This is what a real server looks like — an ordinary computer with no monitor, but with disks, network ports and its own power supply. We won't need it in this much detail from here on.
This setup — your own hardware in your own server room — is called on-premises (on-prem for short). The rest of this story is just more layers built on top of such a machine.
The year is 2003. Our entrepreneur launches the example.com shop and needs servers for it.
The server room in the office basement is empty — the shop has nothing to run on yet. Two servers are needed: the application and the database never share one machine — if the shop had a vulnerability, an attacker shouldn't reach the card data in the database straight away. Time to order the hardware.
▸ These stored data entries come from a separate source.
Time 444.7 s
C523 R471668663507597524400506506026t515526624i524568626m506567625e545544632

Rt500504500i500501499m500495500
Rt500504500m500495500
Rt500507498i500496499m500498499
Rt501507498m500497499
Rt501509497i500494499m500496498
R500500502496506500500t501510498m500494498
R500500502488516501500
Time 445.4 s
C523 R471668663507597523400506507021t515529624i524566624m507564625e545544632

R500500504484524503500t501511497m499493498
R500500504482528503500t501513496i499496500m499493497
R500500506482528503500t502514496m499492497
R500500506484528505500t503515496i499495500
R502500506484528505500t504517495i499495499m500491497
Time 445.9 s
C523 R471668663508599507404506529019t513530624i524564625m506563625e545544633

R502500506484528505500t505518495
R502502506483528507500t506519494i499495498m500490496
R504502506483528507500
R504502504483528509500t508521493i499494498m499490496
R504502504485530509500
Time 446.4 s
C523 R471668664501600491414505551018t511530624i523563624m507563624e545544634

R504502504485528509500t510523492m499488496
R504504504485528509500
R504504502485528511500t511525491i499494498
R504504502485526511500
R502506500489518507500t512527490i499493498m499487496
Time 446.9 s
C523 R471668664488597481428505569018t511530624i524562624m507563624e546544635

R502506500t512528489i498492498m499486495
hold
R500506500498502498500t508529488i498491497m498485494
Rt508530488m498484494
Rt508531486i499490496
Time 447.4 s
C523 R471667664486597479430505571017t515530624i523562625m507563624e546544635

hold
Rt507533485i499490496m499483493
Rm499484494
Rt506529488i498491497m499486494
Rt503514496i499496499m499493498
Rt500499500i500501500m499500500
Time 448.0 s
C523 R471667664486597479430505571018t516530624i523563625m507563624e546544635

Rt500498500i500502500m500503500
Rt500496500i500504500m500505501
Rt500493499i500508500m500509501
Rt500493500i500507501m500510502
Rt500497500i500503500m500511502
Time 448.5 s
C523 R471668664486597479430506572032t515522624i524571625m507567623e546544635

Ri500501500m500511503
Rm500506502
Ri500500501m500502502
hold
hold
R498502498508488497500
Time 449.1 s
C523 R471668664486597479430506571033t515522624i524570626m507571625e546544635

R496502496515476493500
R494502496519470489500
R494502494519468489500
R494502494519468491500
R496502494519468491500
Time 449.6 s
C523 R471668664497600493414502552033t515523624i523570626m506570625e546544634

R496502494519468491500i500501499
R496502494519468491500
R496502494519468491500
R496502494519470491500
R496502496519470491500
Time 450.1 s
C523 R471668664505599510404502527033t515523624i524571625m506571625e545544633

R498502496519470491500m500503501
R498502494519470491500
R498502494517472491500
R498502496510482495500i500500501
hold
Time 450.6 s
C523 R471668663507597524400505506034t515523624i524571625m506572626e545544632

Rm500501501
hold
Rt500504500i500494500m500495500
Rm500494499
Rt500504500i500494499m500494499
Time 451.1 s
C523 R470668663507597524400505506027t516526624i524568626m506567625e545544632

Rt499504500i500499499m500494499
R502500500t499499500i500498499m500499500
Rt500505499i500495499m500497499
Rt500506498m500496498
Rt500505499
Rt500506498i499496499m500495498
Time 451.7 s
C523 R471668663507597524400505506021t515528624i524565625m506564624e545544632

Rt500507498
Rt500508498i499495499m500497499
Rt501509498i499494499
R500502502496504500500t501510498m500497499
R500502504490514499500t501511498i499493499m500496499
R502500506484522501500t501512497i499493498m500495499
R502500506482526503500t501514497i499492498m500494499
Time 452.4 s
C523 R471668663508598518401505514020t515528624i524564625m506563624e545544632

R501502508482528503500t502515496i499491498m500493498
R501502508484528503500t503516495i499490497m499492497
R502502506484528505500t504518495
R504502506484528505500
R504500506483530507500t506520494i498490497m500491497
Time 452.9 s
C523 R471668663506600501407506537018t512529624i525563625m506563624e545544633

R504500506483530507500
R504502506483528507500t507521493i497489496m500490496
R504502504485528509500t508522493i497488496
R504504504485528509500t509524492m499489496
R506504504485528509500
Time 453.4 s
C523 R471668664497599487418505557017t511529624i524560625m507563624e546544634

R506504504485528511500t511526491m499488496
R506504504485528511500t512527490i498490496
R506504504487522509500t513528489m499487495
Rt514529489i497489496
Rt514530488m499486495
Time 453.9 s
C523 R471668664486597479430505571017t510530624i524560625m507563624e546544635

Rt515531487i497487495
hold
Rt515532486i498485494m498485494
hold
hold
Some configuration, a bit of marketing — and the shop is live. First week: five orders; after a month, a hundred a day; after half a year, a steady base of customers. This is where the real test of the infrastructure begins: for most of the year the power is wasted, but in December, when everybody buys fireworks for New Year’s Eve, the servers cannot keep up — and the only fireworks that night go off in the server room.
The shop runs on two servers with fixed power — exactly what the owner bought. During the day the traffic is healthy. Watch what happens to that capacity as the traffic changes.
On the second of January the entrepreneur counts the losses: at the peak of the night, some customers saw an error instead of fireworks and will not come back — they will buy from a competitor whose shop did not go down. The conclusion “buy more power” sounds simple, but it is not a slider: you have to guess when (too early and you pay for the excess all year, too late and the hardware will not arrive in time — ordering takes weeks), and swapping in stronger machines is itself a multi-week project in which the shop has to stop and the data has to move without a single slip.
New Year's Eve again, and the servers are the same as last year — the wave of customers once more outgrows their power, and every unhandled order is a customer lost to the competition.
There is one more problem nobody wants to think about: no spare. A dead disk, a power cut, or spilled coffee is enough — and the whole shop goes dark together with the database, and a new server takes weeks to arrive. You can keep a second machine in reserve, but that is a double bill, a second setup, and constant data syncing — most small companies keep one and hope for the best.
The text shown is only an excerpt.